Publié le 24 novembre 2021
Les kystes, des bombes à retardement pour les cultures infestées
Le nématode à kyste de la pomme de terre Globodera pallida, comme tous ses cousins nématodes à kyste, donne du fil à retordre aux agriculteurs. Les nématicides chimiques permettant de lutter contre eux ont été récemment interdits en France car trop dangereux, ne laissant que peu d’options pour lutter contre ce nématode qui diminue le rendement des cultures en s’introduisant dans les racines, dont ils prélèvent les nutriments. Une fois un champ infesté, les femelles de Globodera pallida fécondées agissent comme des bombes à retardement, en formant à leur mort des kystes qui renferment entre 200 et 400 larves. Ces kystes peuvent survivre plus de 10 ans dans le sol avant que des exsudats racinaires ne réveillent de leur dormance les larves qu’ils contiennent, prêtes à coloniser de nouvelles racines.
Prendre le nématode à son propre jeu
Une voie de recherche prometteuse pour lutter contre les nématodes à kyste sans produits toxiques consiste à employer l’avantage du nématode contre lui-même : la synchronisation entre perception des exsudats racinaires et éclosion. L’idée consiste à utiliser des exsudats comme produit de biocontrôle pour provoquer une éclosion suicide des larves en absence de la plante hôte, c’est-à-dire en période d’interculture. Les larves écloses ne survivraient alors que 10-15 jours et ne pourraient donc pas attaquer la plante lors de la culture suivante.
L’un des obstacles à la mise en œuvre de cette technique était de vérifier que l’exsudat apporté en surface du sol atteindrait bien les kystes en quantité et qualité suffisante pour provoquer l’éclosion des larves, quelles que soient les propriétés physico-chimiques et biologiques des sols. C’est désormais chose faite grâce à l’unité de recherche INRAE Institut de Génétique Environnement et Protection des Plantes (IGEPP), qui a testé l’efficacité de cette méthode contre Globodera pallida dans des sols de propriété physico-chimiques et de compositions microbiennes contrastées. Les résultats de ces recherches ont été publiés en octobre 2020 dans la revue Frontiers in Microbiology.
Des performances très concluantes
Ce sont en tout quatre sols agricoles aux caractéristiques très distinctes qui ont été sélectionnés par l’IGEPP. Afin de dissocier l’effet global du sol (physico-chimie et microbiote) de l’effet du microbiote seul sur la réussite des éclosions suicides, une matrice de sol stérile a été inoculée à partir des microbiotes des sols agricoles pour produire quatre sols recolonisés. Des tests d’éclosion suicide ont ensuite été réalisés dans les sols agricoles et recolonisés en plaçant des kystes de Globodera pallida directement dans les différents sols et en appliquant deux doses d’exsudat racinaire, préalablement produit à partir de racines de pomme de terre.

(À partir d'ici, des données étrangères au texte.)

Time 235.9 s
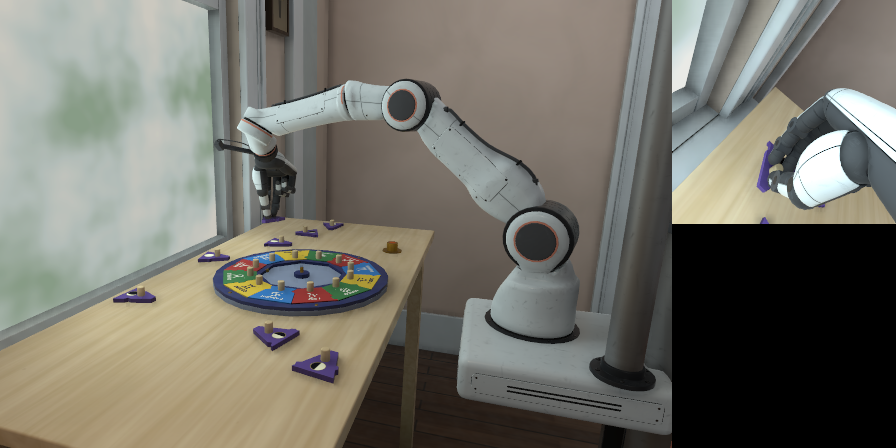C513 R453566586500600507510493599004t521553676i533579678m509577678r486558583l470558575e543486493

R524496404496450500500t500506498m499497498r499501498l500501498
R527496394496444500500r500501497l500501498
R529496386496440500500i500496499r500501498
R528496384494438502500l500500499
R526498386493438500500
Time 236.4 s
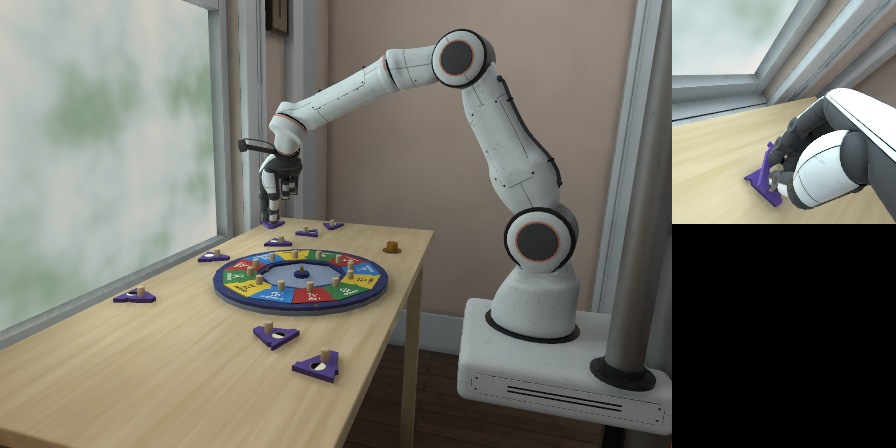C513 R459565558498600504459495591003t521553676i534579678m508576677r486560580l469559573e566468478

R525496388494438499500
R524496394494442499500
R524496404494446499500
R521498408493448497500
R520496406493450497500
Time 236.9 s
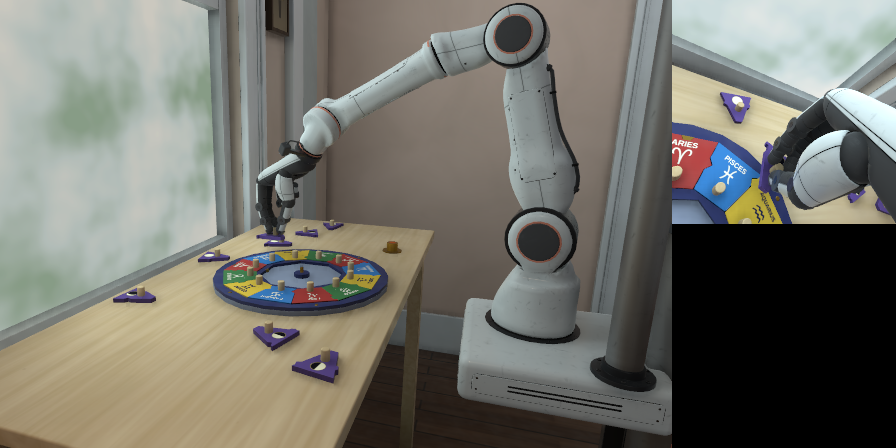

Résultat : dans les quatre sols agricoles d’origine, l’éclosion est très forte (90%) quelle que soit la dose employée d’exsudat racinaire. Par contre, dans les quatre sols recolonisés, l’éclosion est fortement stimulée pour la dose la plus forte d’exsudat (90%), mais plus faiblement pour la dose plus faible (70%). Une première étape très encourageante vers l’utilisation d’exsudats racinaires comme nématicides naturels, même si leur production massive représente aujourd’hui un véritable défi technologique.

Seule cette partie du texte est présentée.